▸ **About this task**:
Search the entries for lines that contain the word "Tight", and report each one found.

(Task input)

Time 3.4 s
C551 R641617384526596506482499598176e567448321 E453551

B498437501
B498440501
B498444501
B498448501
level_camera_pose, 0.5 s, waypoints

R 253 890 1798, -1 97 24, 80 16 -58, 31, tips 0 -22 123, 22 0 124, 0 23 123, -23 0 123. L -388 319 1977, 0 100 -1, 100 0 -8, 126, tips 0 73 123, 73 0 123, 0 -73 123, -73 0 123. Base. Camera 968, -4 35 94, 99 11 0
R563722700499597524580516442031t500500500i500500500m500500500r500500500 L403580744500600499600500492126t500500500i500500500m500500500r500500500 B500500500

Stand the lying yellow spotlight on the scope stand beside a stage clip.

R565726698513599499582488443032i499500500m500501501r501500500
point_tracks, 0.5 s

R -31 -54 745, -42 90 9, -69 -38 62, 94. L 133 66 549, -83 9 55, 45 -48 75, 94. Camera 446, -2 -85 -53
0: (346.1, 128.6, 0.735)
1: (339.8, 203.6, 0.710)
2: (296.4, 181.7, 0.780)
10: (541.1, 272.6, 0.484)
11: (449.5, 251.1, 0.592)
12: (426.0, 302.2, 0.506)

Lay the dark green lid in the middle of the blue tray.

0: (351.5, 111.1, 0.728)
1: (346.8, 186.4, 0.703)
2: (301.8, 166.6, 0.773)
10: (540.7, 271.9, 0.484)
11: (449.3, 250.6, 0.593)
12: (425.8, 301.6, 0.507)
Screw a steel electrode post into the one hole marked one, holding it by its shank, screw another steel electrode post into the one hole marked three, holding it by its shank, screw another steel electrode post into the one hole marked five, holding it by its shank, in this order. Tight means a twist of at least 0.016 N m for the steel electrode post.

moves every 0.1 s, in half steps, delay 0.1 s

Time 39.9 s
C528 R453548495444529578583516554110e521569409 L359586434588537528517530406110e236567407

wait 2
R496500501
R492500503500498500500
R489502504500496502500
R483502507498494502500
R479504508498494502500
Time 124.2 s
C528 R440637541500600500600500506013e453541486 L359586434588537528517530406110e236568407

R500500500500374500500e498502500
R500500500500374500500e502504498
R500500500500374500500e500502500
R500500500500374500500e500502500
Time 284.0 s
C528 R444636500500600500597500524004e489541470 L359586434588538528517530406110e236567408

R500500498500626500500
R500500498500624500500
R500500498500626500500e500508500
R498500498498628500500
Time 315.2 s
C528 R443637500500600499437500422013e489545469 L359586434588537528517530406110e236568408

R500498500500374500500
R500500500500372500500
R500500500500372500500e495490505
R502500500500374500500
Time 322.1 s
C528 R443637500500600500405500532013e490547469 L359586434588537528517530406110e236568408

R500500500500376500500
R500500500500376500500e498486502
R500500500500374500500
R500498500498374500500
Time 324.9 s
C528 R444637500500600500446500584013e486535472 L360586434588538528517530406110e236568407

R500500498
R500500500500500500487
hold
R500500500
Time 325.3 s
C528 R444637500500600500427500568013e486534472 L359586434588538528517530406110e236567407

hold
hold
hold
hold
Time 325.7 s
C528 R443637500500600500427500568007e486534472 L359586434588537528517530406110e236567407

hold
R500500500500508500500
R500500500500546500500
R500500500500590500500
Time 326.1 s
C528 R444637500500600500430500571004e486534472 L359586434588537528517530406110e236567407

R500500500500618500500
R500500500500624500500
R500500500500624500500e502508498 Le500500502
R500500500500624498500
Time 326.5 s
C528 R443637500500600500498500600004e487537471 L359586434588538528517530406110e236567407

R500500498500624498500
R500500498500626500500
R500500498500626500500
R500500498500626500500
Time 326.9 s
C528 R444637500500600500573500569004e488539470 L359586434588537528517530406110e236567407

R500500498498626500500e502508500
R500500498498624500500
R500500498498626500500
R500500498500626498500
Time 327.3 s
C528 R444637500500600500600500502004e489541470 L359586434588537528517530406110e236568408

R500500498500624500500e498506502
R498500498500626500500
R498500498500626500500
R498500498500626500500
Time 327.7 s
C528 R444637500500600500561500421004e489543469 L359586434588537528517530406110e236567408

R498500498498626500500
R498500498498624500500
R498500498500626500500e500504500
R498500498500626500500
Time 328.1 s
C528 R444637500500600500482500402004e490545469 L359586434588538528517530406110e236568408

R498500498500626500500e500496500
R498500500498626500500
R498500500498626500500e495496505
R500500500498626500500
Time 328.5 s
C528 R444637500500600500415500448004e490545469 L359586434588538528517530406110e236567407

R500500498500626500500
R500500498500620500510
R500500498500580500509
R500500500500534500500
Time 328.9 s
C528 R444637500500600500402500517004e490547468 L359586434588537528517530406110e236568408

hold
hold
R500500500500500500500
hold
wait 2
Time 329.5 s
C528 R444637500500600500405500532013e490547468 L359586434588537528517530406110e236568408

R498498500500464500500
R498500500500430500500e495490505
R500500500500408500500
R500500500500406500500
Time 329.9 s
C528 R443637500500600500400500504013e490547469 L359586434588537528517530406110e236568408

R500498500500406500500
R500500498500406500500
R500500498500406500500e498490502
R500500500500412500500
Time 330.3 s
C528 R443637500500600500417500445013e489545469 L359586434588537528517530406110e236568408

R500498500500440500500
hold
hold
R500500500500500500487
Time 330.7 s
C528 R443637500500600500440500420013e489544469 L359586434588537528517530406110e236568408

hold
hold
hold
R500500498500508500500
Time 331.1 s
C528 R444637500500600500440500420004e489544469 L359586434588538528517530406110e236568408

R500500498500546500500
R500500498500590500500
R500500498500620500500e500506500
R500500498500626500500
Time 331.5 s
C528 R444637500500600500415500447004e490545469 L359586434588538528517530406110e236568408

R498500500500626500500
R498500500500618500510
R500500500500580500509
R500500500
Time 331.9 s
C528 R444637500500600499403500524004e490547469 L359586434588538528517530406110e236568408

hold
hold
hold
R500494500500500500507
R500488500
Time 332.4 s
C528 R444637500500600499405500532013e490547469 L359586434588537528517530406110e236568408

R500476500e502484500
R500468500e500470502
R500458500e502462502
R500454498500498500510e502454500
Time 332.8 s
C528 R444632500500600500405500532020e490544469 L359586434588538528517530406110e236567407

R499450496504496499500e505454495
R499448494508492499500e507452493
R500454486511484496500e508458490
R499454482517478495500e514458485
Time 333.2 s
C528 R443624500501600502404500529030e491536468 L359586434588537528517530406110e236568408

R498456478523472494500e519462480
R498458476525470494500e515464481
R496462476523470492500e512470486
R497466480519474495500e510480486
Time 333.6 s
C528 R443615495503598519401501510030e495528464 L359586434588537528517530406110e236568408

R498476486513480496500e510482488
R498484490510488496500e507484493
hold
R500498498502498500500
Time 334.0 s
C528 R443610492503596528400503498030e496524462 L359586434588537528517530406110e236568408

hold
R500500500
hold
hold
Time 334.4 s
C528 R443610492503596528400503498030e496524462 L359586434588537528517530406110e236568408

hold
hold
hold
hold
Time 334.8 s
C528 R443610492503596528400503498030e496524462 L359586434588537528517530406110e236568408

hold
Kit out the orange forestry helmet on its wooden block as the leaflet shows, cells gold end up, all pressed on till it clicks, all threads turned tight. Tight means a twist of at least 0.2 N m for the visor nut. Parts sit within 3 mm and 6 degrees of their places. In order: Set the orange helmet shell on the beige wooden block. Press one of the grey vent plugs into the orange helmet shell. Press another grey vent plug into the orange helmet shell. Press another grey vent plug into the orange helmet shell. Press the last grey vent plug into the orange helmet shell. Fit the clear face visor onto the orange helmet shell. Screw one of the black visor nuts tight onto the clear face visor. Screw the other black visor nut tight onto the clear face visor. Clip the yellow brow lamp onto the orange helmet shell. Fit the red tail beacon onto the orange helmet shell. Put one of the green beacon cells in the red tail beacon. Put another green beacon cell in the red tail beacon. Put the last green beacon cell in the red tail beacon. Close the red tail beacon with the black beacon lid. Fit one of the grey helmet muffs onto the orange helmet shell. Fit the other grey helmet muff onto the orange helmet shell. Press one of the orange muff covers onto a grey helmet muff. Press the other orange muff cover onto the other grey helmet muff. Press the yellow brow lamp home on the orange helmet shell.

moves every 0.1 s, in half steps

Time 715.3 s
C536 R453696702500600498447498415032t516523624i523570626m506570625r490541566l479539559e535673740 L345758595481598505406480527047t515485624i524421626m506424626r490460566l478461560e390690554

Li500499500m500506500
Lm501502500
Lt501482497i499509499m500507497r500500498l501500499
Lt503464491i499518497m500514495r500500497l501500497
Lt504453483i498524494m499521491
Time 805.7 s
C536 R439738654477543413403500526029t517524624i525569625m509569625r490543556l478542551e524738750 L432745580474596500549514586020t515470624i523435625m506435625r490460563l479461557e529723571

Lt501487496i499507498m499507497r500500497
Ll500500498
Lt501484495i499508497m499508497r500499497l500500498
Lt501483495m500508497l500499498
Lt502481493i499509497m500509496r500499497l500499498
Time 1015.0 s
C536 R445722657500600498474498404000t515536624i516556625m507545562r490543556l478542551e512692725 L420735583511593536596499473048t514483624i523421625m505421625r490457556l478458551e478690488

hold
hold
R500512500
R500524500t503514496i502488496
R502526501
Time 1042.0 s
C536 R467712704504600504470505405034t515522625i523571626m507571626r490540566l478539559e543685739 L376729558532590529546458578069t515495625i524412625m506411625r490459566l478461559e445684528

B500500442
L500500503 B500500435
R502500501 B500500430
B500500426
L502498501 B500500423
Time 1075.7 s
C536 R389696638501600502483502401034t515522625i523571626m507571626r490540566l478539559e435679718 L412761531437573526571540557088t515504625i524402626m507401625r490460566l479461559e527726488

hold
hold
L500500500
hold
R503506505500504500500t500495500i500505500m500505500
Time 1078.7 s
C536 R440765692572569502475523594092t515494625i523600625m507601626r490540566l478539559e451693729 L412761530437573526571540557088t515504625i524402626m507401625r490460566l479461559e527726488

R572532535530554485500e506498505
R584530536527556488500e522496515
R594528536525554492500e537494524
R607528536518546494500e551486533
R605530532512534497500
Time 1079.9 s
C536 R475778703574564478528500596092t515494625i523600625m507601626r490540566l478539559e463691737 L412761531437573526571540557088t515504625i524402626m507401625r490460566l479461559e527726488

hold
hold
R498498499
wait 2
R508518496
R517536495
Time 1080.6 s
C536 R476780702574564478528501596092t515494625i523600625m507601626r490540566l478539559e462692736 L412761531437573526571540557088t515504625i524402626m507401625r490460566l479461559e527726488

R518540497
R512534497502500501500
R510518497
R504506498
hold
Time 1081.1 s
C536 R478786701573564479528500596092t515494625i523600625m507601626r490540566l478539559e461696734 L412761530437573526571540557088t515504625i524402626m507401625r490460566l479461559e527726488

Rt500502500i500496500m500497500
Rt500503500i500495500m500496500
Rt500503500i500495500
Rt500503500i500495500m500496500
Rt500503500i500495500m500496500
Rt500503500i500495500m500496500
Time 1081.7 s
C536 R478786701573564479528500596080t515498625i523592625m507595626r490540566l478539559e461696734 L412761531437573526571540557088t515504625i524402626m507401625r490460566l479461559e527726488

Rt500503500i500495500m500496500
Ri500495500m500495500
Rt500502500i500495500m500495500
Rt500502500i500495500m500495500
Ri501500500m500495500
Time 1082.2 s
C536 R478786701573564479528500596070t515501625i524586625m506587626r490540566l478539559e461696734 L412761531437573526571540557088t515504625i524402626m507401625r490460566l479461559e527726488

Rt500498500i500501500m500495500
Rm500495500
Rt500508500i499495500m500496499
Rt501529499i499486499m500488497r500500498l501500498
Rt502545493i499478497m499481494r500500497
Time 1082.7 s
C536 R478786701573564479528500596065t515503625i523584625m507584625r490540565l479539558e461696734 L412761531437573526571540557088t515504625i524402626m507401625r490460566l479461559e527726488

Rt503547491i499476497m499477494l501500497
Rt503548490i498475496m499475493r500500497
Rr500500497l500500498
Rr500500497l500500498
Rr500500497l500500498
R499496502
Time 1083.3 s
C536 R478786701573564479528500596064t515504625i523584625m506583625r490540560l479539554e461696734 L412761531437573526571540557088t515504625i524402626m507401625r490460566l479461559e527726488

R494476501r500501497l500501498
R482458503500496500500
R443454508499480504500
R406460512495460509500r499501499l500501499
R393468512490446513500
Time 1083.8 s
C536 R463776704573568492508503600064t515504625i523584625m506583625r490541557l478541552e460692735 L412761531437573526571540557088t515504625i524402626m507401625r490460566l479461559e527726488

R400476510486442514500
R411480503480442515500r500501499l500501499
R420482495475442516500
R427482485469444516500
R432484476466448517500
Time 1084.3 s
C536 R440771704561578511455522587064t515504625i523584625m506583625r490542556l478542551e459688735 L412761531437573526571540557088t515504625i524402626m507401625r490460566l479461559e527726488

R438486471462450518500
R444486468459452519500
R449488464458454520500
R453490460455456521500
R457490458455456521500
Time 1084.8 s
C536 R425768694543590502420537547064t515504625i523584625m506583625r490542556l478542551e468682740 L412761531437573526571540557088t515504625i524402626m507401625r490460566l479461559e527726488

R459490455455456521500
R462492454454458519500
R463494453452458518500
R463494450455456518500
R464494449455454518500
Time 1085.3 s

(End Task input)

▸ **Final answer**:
Screw a steel electrode post into the one hole marked one, holding it by its shank, screw another steel electrode post into the one hole marked three, holding it by its shank, screw another steel electrode post into the one hole marked five, holding it by its shank, in this order. Tight means a twist of at least 0.016 N m for the steel electrode post.
Kit out the orange forestry helmet on its wooden block as the leaflet shows, cells gold end up, all pressed on till it clicks, all threads turned tight. Tight means a twist of at least 0.2 N m for the visor nut. Parts sit within 3 mm and 6 degrees of their places. In order: Set the orange helmet shell on the beige wooden block. Press one of the grey vent plugs into the orange helmet shell. Press another grey vent plug into the orange helmet shell. Press another grey vent plug into the orange helmet shell. Press the last grey vent plug into the orange helmet shell. Fit the clear face visor onto the orange helmet shell. Screw one of the black visor nuts tight onto the clear face visor. Screw the other black visor nut tight onto the clear face visor. Clip the yellow brow lamp onto the orange helmet shell. Fit the red tail beacon onto the orange helmet shell. Put one of the green beacon cells in the red tail beacon. Put another green beacon cell in the red tail beacon. Put the last green beacon cell in the red tail beacon. Close the red tail beacon with the black beacon lid. Fit one of the grey helmet muffs onto the orange helmet shell. Fit the other grey helmet muff onto the orange helmet shell. Press one of the orange muff covers onto a grey helmet muff. Press the other orange muff cover onto the other grey helmet muff. Press the yellow brow lamp home on the orange helmet shell.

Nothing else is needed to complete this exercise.